By Elena Edwards
Voting Rights Project Legal Intern — Summer 2025
While the right to vote is foundational in a democracy, not all Americans have equal access to the ballot––including a group which may not get as much attention in voting rights discourse: Americans under guardianship or with mental disabilities.
When reviewing absentee ballot records from a Wisconsin town, I was surprised to find that two ballots were rejected because the voter was adjudicated “incompetent.” While I was vaguely aware of “competency” laws, it wasn’t until I conducted some research of my own that I realized just how restrictive they can be—one of the many ways in which voters may be disenfranchised.
Voter competency laws should be narrowly tailored to maintain the balance between election integrity and civil rights and prevent the disenfranchisement of capable voters. Instead, these laws vary by state and often raise legal and ethical concerns. There is no one-size-fits-all definition of mental capacity, and in many states, broad disqualifications may exclude otherwise able and eligible voters.
So, how exactly is one deemed “incompetent” in relation to voting? First, incompetency must be adjudicated by a court. According to A Class Left Behind: an Assessment of State Voter Competency Laws and the Disenfranchisement of People With Mental Disabilities by legal scholar Lily Verbeck, in most states, the loss of voting rights because of mental incapacity occurs at a conservatorship or guardianship hearing. At such hearings, a judge determines whether an individual lacks the capacity to manage their personal affairs and make decisions relating to health, finances, and safety.

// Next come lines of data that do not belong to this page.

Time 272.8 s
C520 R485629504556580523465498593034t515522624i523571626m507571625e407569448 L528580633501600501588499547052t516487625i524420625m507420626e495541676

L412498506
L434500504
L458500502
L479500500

Most states lack a standard definition of mental incapacitation or incompetence; instead, the judge has sole discretion to make this determination. Judges can revoke the right to vote from any individual presented to them in a conservatorship case. In some cases, again, according to Verbeck, they may even ask these individuals to demonstrate knowledge of elections and politics––an expectation far beyond what is required from the public.
States generally fall into three categories when it comes to voting and mental competency:
- Automatic Disqualification: Some states, such as Missouri, remove voting rights from anyone adjudicated incompetent/incapacitated or under full guardianship, regardless of the individual’s actual ability to vote.

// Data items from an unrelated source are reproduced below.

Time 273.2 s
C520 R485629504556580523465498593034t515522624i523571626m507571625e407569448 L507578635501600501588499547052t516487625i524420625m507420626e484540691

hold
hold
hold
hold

- Capacity-Based Restrictions: Others, like California, allow courts to assess whether an individual specifically lacks the capacity to vote, often based on whether they understand the nature and effect of voting.
- No Disqualification: A growing number of states, including Maine and New Hampshire, place no restrictions on voting based on guardianship or mental capacity, affirming the principle that all citizens should be presumed competent to vote. Currently, 10 states have no disqualification statutes or provisions in their constitutions.
While national sentiment toward mental health and disabilities has progressed into a more positive stance, many laws remain stuck in the past––reminiscent of an era of asylums and lobotomies. Some states even retain archaic language in their constitutions barring “idiots and insane persons” from voting, such as Kentucky, Mississippi, and Ohio.
So, how do we bring voter competency laws to the present? The American Bar Association promotes a presumption of capacity, with disqualification only if there is a clear finding that the individual cannot communicate, with or without accommodation, a desire to vote. Adopting this inclusive standard across all states would ensure that everyone has a voice in our democracy, regardless of disability. This is important because a government cannot properly represent its constituents if significant numbers of capable voters have been barred from participating in the election process; nor can it effectively govern on disability-related matters if the very people impacted have no say in their representation.